Hoy no voy a decir que me he enamorado, si no que puedo hacerlo. Tampoco voy a decir que es perfecto, porque la perfección no existe. Voy a decir que ojalá esta vez no sea otro punto y a parte. Voy a decir que ojalá él no sea otro nombre para la lista de pendientes de olvidar.
Espero, que por una vez, el tiempo no sea un problema. Espero que sean más de dos semanas las que me demuestre lo que quiere, y espero que lo que quiera, sea a mi.
No voy a contar que quiero despertarme cada mañana y ver su cara. No voy a decir que quiero desayunar con sus besos, ni tampoco que las mejores noches quiero que sean a su lado.
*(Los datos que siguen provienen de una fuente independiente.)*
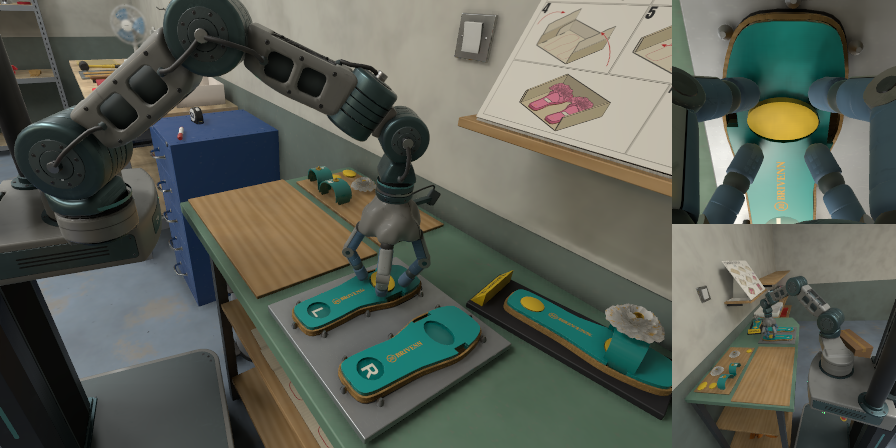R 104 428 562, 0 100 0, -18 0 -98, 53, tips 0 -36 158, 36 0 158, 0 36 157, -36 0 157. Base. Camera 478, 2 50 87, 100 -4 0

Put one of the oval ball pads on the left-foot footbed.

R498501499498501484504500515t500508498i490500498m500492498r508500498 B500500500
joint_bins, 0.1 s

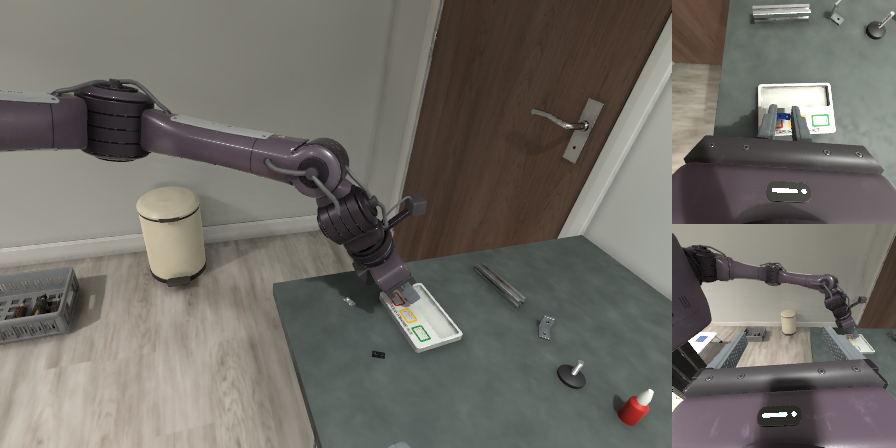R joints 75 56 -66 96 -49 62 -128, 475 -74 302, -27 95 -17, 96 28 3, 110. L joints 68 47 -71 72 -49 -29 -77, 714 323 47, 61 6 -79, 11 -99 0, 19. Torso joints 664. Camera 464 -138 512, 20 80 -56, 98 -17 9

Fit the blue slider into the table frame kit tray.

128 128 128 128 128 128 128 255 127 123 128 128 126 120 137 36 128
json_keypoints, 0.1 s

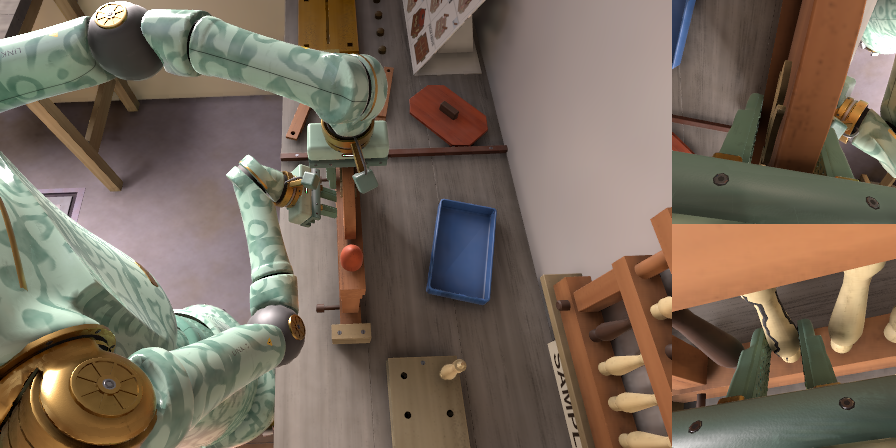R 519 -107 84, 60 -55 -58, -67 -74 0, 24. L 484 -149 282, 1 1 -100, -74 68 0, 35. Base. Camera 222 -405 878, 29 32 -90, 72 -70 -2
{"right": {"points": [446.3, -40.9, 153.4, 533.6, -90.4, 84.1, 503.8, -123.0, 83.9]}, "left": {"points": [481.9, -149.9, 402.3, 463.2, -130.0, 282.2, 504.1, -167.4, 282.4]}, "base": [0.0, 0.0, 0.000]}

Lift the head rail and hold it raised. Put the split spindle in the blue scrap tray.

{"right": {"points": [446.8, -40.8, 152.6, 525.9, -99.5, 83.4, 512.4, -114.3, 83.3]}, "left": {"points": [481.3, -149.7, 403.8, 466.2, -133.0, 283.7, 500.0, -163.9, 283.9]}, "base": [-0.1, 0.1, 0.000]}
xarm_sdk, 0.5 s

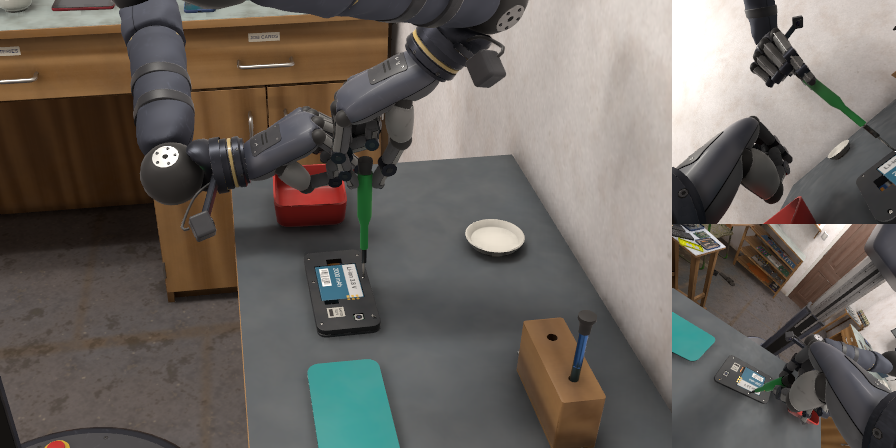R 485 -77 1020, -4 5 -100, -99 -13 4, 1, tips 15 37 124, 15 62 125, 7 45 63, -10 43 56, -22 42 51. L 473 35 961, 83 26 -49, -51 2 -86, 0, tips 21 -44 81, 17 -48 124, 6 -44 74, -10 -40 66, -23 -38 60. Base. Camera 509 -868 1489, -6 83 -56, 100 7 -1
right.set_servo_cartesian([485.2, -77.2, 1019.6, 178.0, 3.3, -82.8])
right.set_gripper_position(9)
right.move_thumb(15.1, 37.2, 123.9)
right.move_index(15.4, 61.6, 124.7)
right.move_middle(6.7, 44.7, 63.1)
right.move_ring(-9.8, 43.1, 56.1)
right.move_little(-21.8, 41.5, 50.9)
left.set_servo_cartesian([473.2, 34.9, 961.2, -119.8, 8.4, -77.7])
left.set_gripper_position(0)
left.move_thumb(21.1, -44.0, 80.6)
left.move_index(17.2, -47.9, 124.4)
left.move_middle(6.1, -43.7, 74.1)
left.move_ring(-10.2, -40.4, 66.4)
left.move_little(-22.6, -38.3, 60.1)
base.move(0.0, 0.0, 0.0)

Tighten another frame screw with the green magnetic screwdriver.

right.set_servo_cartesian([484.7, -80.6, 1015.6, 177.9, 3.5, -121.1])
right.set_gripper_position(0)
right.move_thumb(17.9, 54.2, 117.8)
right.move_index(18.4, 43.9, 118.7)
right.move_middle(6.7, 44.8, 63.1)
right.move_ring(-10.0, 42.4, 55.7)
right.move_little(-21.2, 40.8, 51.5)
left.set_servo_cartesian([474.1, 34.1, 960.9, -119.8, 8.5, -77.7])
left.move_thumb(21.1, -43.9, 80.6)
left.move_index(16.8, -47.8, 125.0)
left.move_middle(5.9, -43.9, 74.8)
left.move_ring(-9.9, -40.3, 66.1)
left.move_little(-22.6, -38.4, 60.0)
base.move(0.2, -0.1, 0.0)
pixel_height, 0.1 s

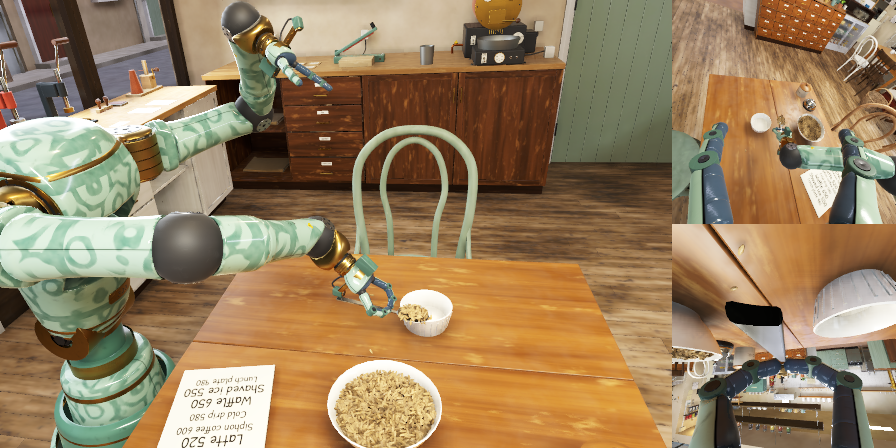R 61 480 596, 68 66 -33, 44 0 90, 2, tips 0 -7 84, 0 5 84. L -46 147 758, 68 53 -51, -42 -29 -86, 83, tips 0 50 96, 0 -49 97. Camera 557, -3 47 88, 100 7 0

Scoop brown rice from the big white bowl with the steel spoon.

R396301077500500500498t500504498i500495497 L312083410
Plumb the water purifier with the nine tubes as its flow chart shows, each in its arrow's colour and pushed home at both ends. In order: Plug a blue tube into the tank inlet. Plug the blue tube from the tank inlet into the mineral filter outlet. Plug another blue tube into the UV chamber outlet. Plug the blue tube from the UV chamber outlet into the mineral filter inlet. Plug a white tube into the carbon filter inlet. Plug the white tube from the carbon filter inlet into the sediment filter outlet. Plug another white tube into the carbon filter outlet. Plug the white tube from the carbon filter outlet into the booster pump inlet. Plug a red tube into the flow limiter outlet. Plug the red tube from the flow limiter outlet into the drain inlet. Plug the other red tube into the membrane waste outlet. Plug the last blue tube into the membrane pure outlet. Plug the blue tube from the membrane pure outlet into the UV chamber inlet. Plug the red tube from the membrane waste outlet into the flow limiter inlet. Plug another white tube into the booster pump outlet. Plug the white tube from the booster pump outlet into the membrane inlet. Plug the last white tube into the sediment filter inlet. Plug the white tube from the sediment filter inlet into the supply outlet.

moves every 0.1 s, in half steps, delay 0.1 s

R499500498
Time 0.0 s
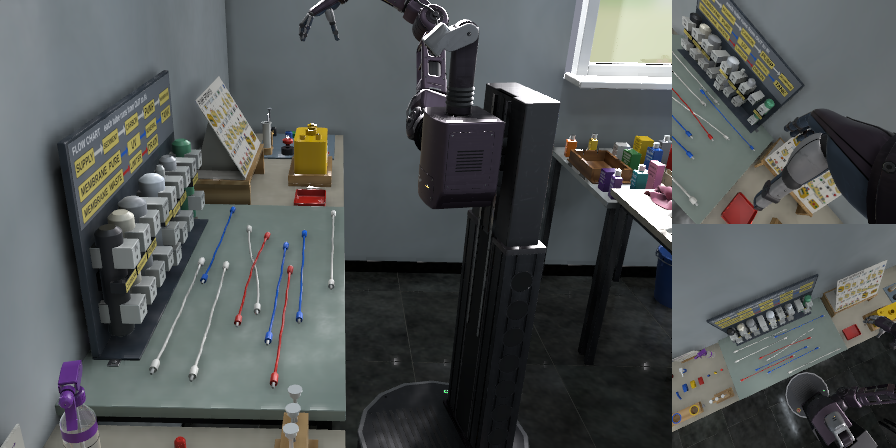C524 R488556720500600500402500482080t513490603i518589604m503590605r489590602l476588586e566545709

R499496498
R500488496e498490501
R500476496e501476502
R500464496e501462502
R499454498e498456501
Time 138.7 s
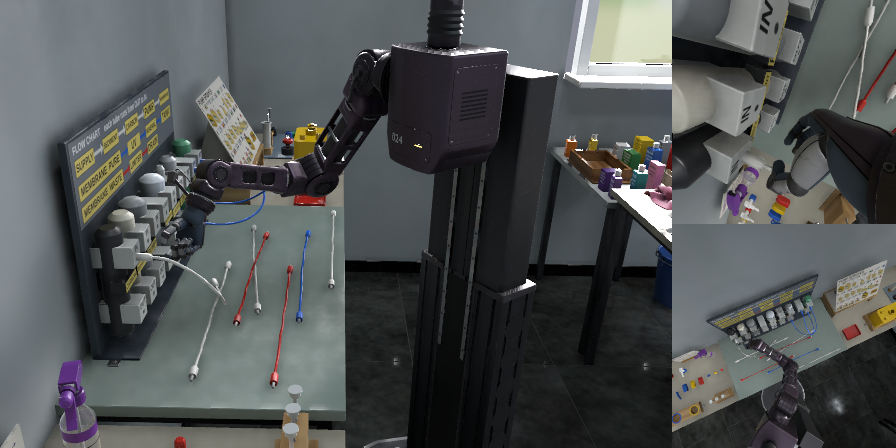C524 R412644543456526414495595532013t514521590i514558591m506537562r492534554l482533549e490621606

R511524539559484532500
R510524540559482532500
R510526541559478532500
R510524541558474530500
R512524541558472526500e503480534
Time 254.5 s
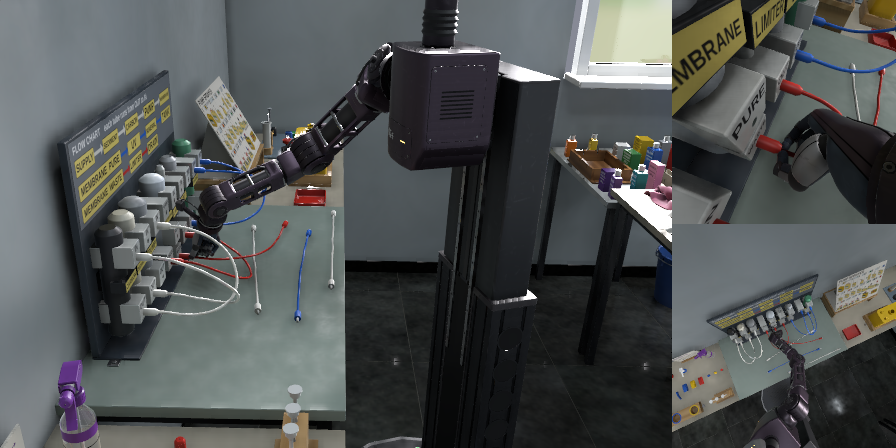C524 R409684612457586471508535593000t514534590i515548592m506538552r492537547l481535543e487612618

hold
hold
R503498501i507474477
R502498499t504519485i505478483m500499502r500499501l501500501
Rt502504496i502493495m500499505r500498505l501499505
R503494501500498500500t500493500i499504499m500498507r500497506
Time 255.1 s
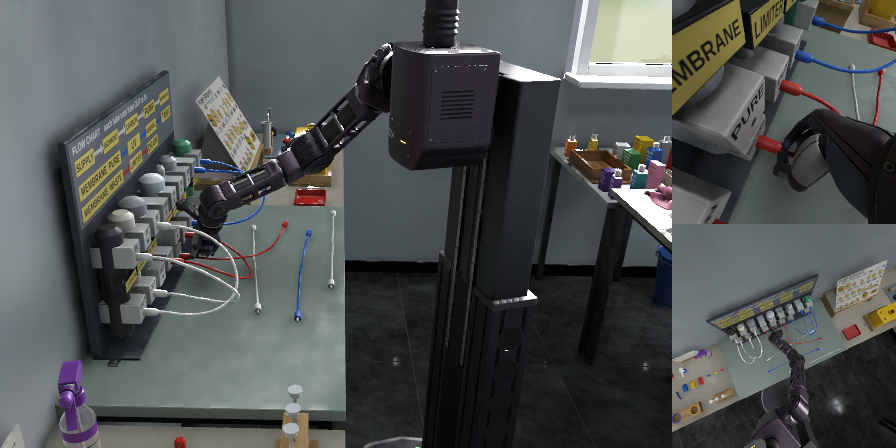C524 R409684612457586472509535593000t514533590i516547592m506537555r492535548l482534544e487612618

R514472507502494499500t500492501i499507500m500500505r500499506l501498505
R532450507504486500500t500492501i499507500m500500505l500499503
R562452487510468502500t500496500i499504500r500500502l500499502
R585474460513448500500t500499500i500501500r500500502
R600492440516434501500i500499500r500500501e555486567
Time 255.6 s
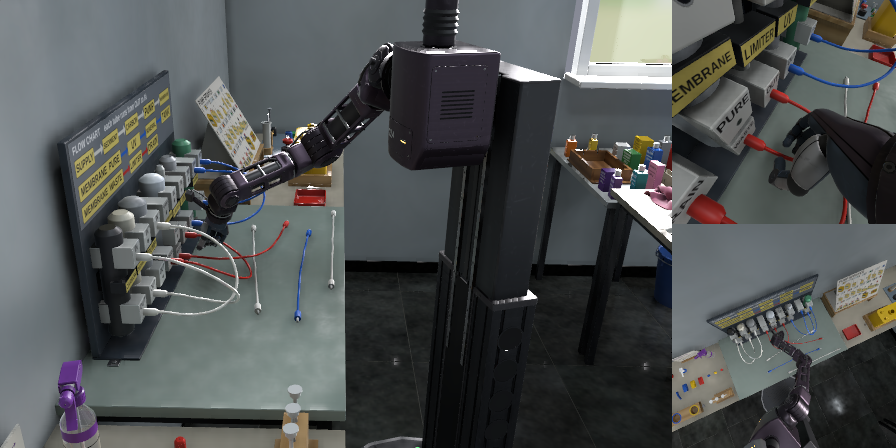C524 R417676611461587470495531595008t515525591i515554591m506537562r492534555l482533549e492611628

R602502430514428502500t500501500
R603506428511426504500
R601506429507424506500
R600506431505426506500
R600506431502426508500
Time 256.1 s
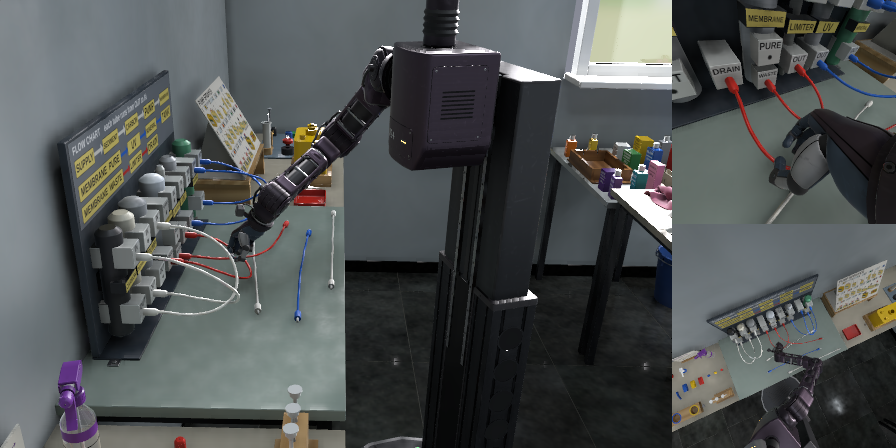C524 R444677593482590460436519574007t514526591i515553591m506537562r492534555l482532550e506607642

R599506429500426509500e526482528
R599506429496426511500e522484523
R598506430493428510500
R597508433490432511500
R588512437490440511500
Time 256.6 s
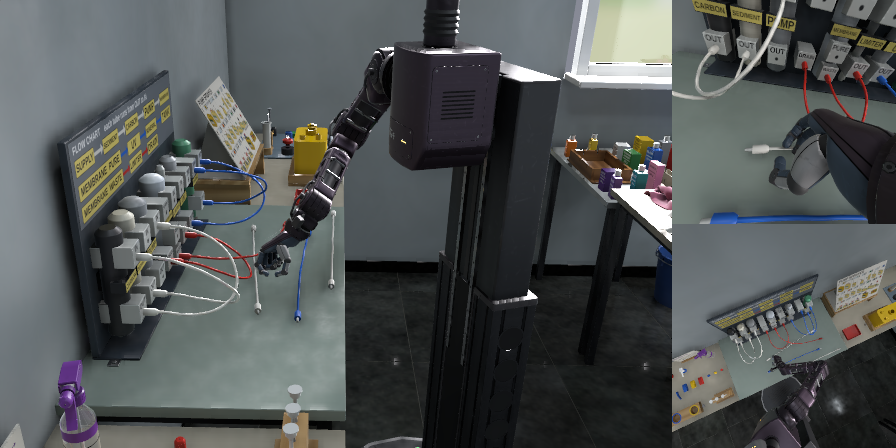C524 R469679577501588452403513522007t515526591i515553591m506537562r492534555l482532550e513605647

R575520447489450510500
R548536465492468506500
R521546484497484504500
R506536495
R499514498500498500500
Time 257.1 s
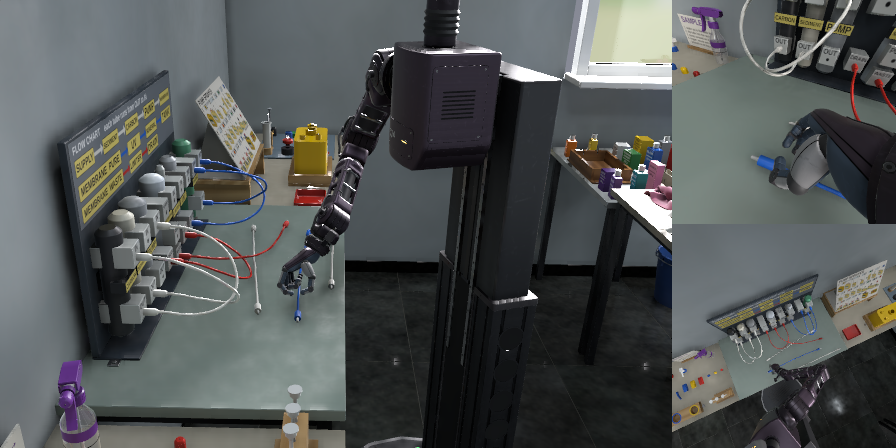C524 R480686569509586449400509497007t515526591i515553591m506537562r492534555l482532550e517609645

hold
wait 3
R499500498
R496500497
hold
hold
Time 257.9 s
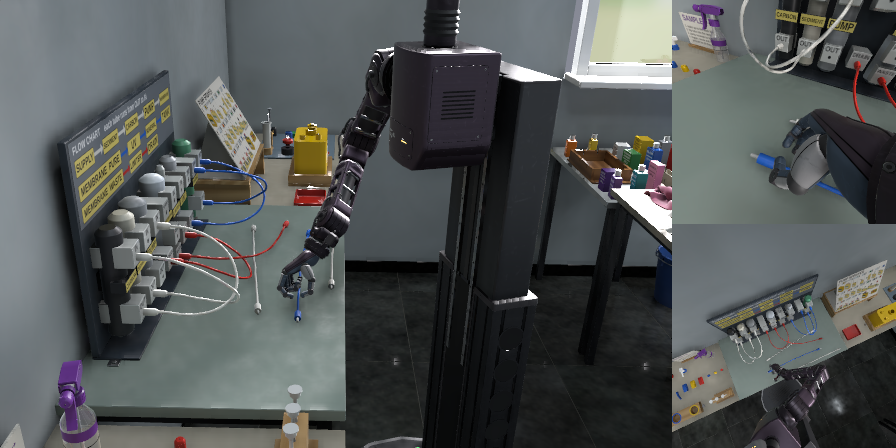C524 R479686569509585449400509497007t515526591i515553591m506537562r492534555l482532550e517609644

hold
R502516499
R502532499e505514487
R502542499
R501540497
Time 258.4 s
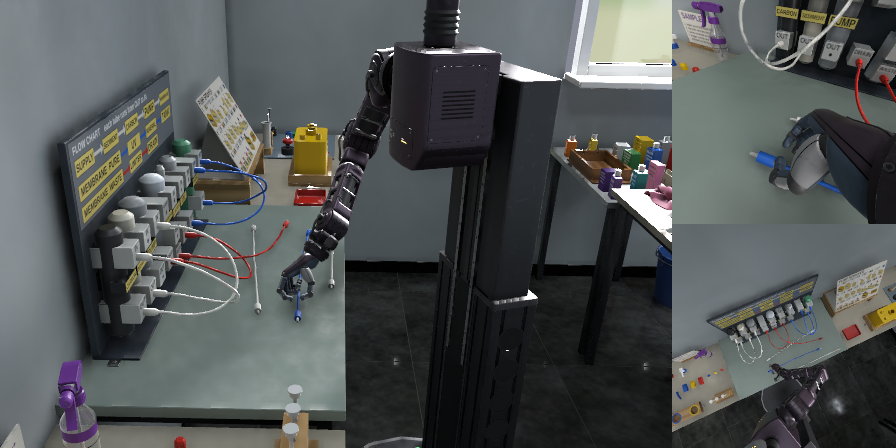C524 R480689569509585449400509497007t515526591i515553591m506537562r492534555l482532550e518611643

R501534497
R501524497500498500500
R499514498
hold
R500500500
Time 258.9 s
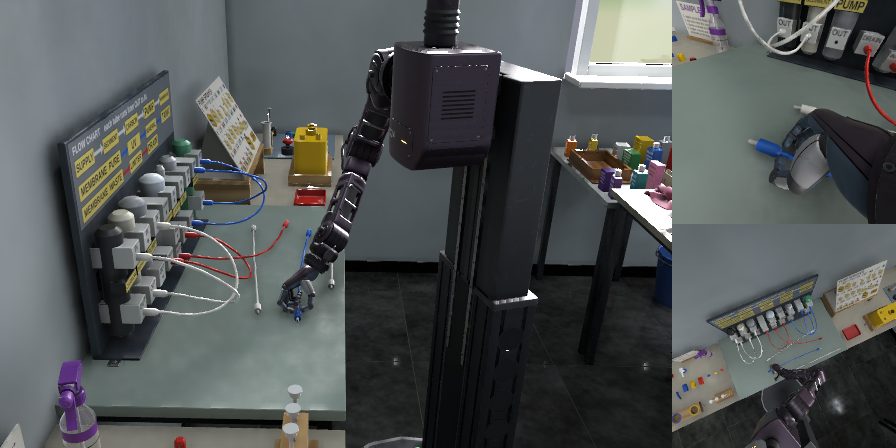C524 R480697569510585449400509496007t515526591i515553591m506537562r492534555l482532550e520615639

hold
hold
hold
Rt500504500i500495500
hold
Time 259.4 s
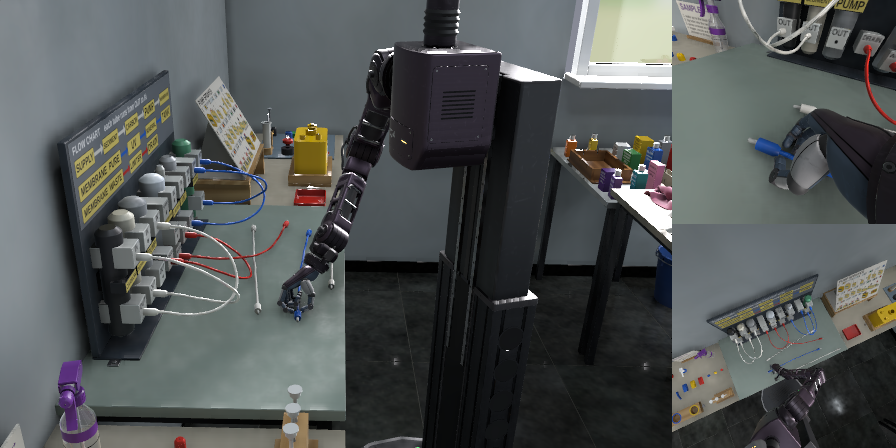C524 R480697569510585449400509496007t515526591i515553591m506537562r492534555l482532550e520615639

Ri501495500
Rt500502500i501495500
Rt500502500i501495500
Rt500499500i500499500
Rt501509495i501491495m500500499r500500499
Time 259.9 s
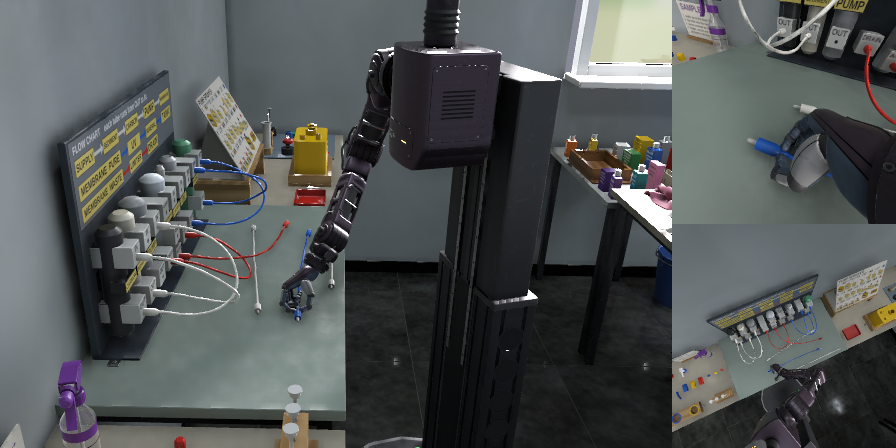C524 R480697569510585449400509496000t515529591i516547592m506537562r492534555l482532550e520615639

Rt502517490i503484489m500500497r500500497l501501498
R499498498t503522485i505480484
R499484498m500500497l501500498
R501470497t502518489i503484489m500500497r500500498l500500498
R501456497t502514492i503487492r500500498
Lo que yo realmente no quiero, es despertarme otra mañana más con ojeras y ganas de llorar. No quiero despertarme y descubrir que al final me ha vuelto a pasar. No quiero no quererte. No quiero olvidarte, ni que me olvides. No quiero que no te enamores de mis defectos con el tiempo. No quiero correr. No quiero jugar. No quiero seguir siendo la niña tonta. No quiero dejarte ir. No quiero que todo acabe. No quiero llegar a un callejón sin salida, pero tampoco quiero que me dejes escapar.
Yo no quiero ir deprisa, porque cuando vas demasiado deprisa, siempre acabas cayéndote.